Economy, Energy and Tourism Committee launches inquiry into tourism revenue growth


Can the Scottish Government realistically achieve its aim for a 50% increase in tourism revenue by 2015? This is just one of the questions posed by the Scottish Parliament’s Economy, Energy and Tourism Committee in its call for evidence on the feasibility of the Scottish Government’s ambition for tourism growth.

In 2006 the then Scottish Executive published a report on Scottish Tourism containing recommendations for the sector over the next decade. From this the Scottish Government has adopted an ambition for a 50% increase in revenue from tourism by 2015.

The committee considers this to be a challenge for the Scottish tourism sector and wishes to explore a number of factors affecting the industry’s ability to deliver the increase.
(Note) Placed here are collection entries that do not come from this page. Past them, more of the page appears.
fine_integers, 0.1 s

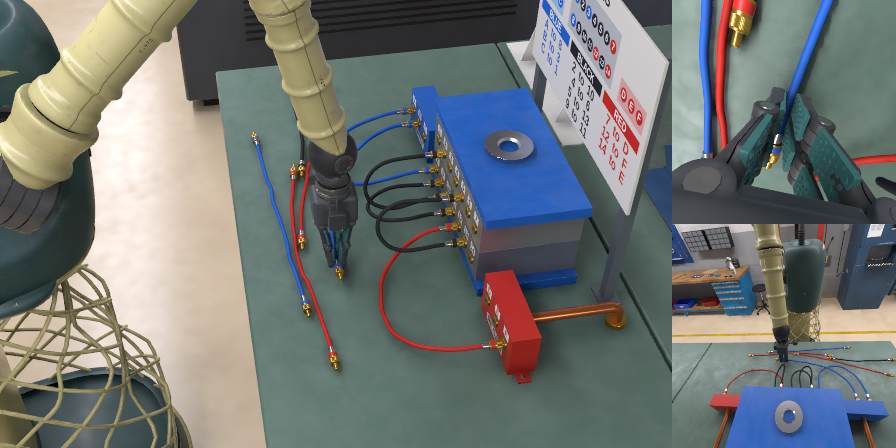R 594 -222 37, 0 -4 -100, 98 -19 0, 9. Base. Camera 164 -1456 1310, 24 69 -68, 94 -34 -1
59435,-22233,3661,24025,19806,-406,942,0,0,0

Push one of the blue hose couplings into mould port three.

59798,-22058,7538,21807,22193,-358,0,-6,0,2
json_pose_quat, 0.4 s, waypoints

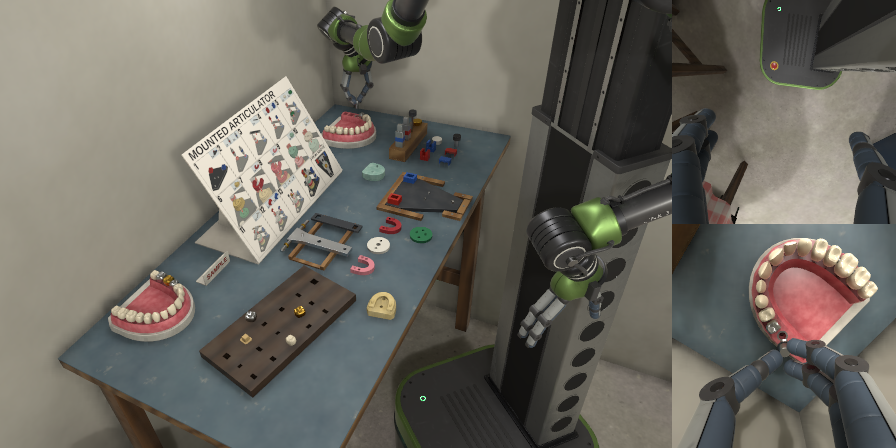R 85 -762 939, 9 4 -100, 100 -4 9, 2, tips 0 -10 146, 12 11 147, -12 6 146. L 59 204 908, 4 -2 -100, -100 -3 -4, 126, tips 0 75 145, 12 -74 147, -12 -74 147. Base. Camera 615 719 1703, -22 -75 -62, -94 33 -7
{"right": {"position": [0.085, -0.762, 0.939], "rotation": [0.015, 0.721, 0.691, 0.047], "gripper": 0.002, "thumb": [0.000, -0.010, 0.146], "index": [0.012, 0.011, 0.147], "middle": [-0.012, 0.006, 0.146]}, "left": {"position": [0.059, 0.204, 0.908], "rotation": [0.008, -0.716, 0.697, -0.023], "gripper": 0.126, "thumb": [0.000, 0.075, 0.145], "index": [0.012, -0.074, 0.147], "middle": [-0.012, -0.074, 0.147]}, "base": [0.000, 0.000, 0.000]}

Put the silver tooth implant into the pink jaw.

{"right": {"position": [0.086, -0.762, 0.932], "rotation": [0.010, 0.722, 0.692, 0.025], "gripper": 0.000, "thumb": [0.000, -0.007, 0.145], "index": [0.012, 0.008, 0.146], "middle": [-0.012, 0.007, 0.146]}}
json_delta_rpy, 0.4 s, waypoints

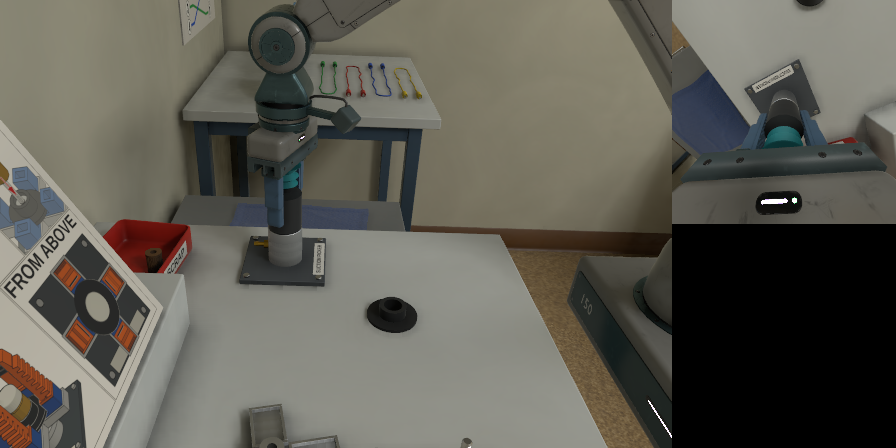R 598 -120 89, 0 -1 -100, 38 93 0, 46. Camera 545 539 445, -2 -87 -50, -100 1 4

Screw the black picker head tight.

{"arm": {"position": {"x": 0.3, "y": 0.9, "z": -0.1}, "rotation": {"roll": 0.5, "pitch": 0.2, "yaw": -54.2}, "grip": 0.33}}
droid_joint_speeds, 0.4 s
These factors include investment in the industry, availability of skilled staff, quality of Scotland’s transport infrastructure and the quality of the visitor experience.

The Committee’s Convener, Tavish Scott MSP, said:

"Tourism is one of Scotland’s main industries and one of the fastest growing sectors of the world economy.
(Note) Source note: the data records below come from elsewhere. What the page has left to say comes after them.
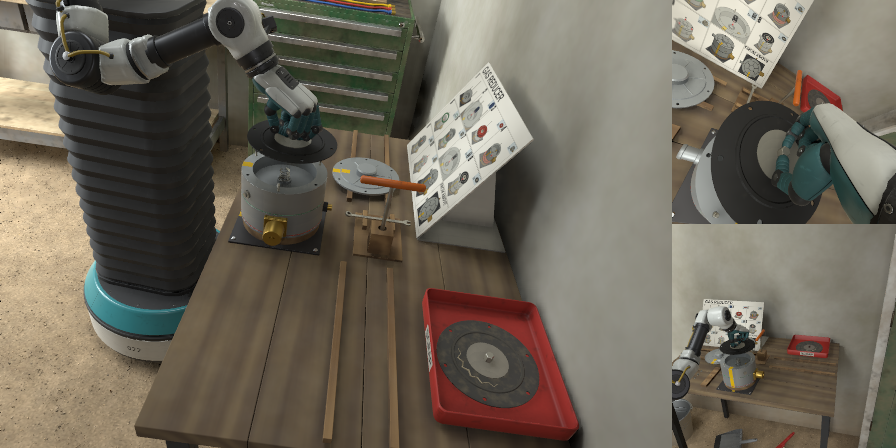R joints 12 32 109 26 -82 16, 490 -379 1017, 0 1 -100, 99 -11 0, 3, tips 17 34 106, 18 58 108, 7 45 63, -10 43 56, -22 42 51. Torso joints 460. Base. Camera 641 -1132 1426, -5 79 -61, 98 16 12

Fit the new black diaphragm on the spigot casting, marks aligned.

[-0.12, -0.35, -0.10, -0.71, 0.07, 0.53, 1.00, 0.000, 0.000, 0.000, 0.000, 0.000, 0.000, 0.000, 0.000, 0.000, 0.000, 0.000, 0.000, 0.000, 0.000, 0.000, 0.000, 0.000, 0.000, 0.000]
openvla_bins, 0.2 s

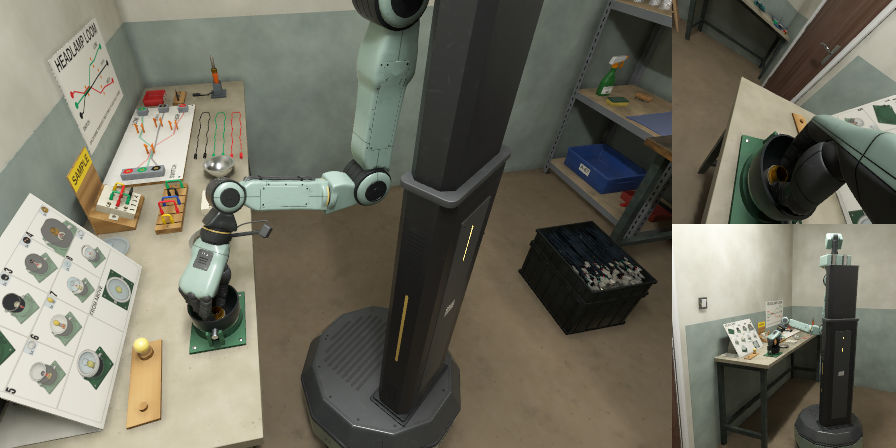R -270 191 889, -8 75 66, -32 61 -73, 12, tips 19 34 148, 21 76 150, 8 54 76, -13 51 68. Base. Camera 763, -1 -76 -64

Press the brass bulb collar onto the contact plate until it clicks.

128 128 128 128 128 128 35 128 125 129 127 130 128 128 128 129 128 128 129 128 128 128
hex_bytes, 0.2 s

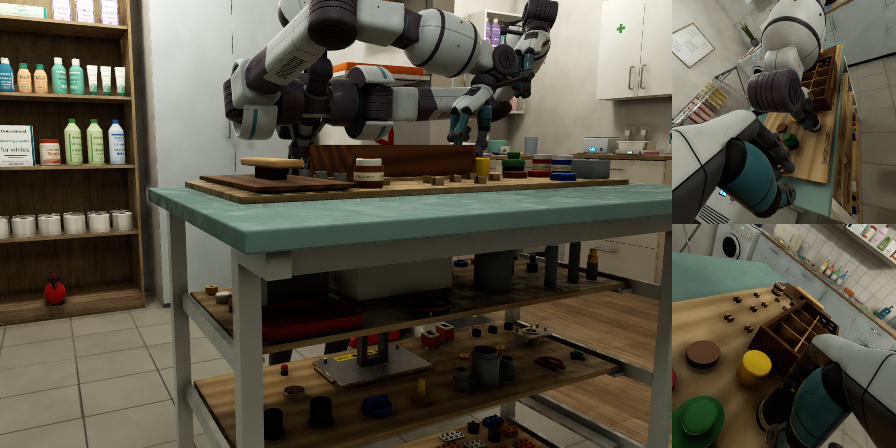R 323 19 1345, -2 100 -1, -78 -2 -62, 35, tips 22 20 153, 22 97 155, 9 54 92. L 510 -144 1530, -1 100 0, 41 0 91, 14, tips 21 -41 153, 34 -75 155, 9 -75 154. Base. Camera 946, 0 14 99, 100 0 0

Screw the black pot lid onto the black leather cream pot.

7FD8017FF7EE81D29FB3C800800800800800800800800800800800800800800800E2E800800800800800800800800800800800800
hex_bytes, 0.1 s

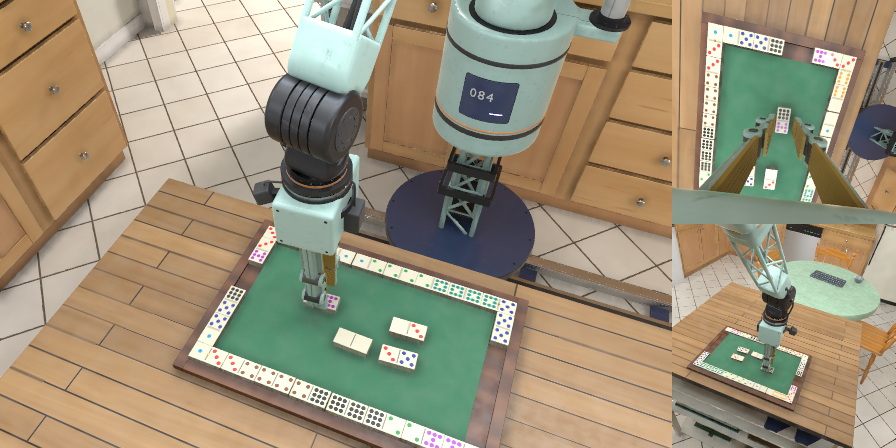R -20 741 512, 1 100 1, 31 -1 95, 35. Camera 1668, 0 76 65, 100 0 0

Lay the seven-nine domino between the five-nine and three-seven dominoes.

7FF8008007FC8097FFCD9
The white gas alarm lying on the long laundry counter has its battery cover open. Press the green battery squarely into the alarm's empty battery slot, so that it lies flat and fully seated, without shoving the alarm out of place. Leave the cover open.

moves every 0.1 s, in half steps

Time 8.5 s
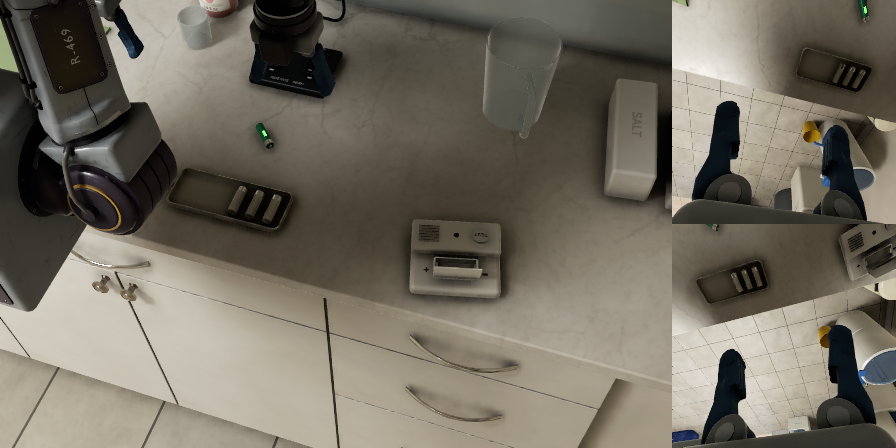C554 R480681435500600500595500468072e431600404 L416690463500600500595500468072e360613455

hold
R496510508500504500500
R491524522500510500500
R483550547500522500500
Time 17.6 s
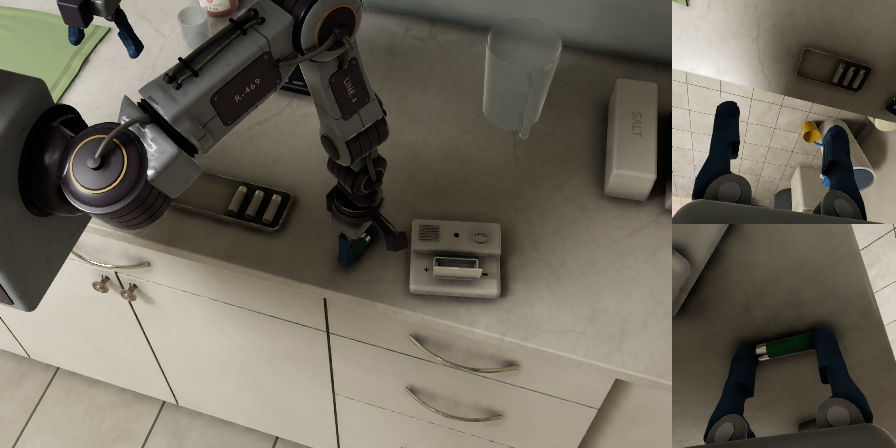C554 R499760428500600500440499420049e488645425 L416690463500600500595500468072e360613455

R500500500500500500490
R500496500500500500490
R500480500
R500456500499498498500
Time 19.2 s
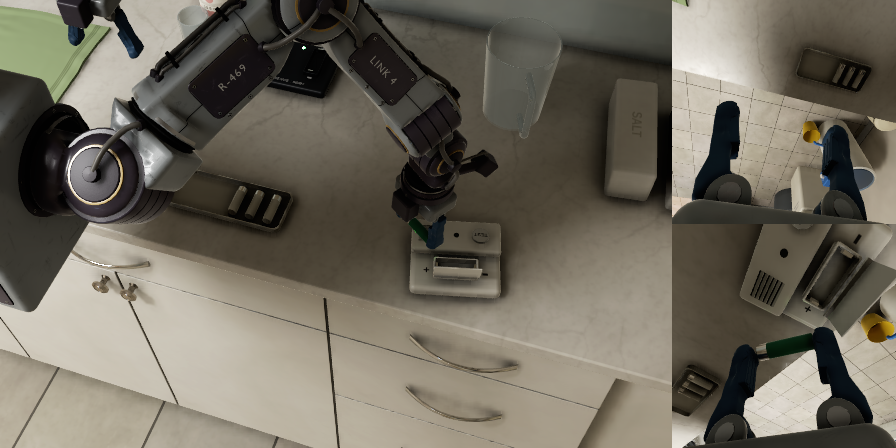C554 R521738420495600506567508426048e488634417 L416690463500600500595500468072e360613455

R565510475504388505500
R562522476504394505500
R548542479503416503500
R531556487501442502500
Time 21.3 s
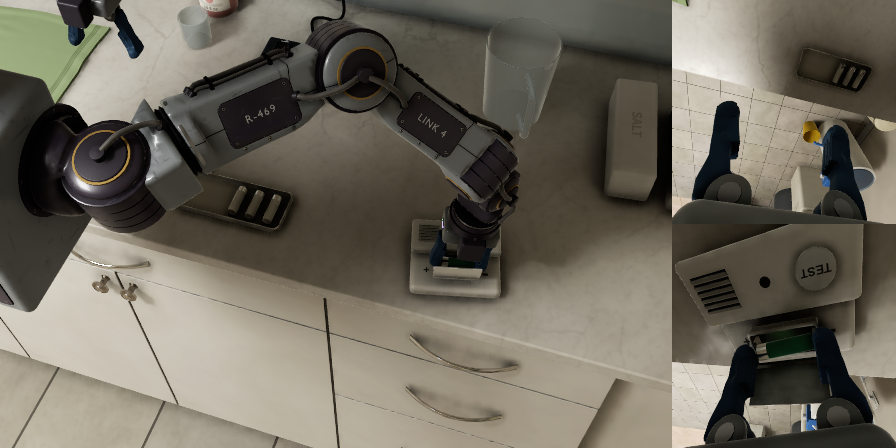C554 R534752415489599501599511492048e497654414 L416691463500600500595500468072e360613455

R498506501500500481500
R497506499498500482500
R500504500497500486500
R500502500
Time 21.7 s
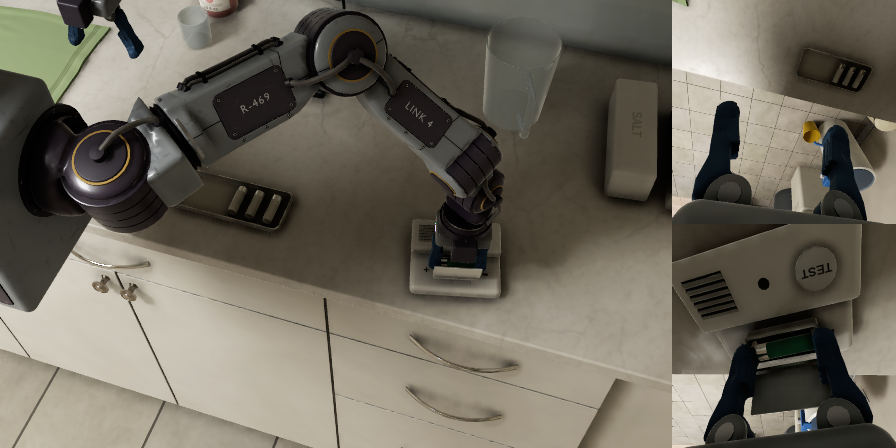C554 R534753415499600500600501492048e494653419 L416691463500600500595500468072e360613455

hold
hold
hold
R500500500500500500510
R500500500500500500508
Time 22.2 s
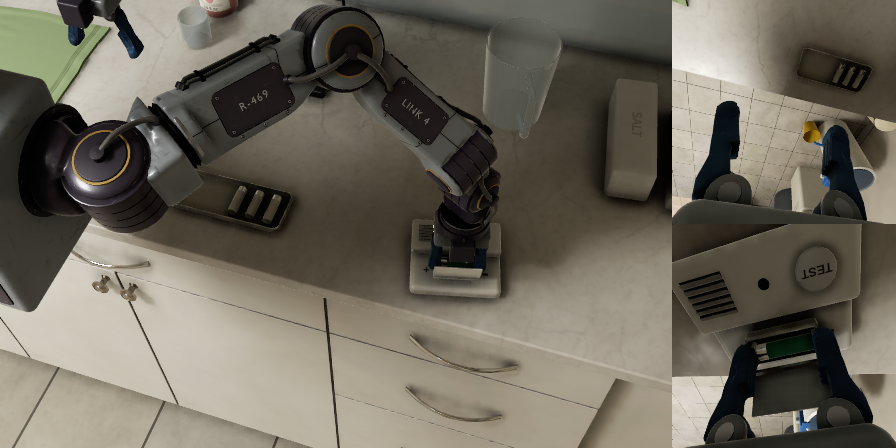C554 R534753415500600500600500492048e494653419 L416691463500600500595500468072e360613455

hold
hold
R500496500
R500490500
"While it is important that Scotland keeps pace with this expected growth, the committee is concerned that the intention to increase tourism revenue by 50% is overly ambitious unless significant steps are taken.

"This inquiry will focus upon the key challenges to meeting this ambition and effective measures to overcome these.”

The committee would like to hear from individuals and organisations with an interest in the Scottish tourism industry.

Key questions to be considered by the Committee include:

  • How realistic is the proposed ambition for a 50% increase in revenue in the tourism sector by 2015? How was this ambition set and on what basis can it be reached?

  • What are the specific challenges in Scotland ’s tourism industry in relation to skills, training, quality standards, service levels and leadership and how can these be overcome?

  • What are the other challenges in meeting the growth ambition and what can be done by both the public and private sectors to overcome these?

  • What are the implications of the Scottish Government’s plans for VisitScotland, how will its role change, particularly in relation to its relationship with the formed enterprise network and Scottish Development International, and its increased responsibilities for attracting international visitors?

The closing date for receipt of written submissions is 19 December 2007.


The World Tourism Organisation is forecasting growth in spending by tourists of 4-5% per annum through to 2020. If Scotland were to keep pace with this expected growth in world tourism spending then revenue would increase 50% by 2015.

In March 2006, the then Scottish Executive published Scottish Tourism: The Next Decade - A Tourism Framework for Change and adopted an ‘ambition’ of a 50% growth in revenue by 2015 for the industry. The document also noted that the nature of tourism is changing and that the Scottish tourism sector would have to adapt if it is to obtain a share of this growth.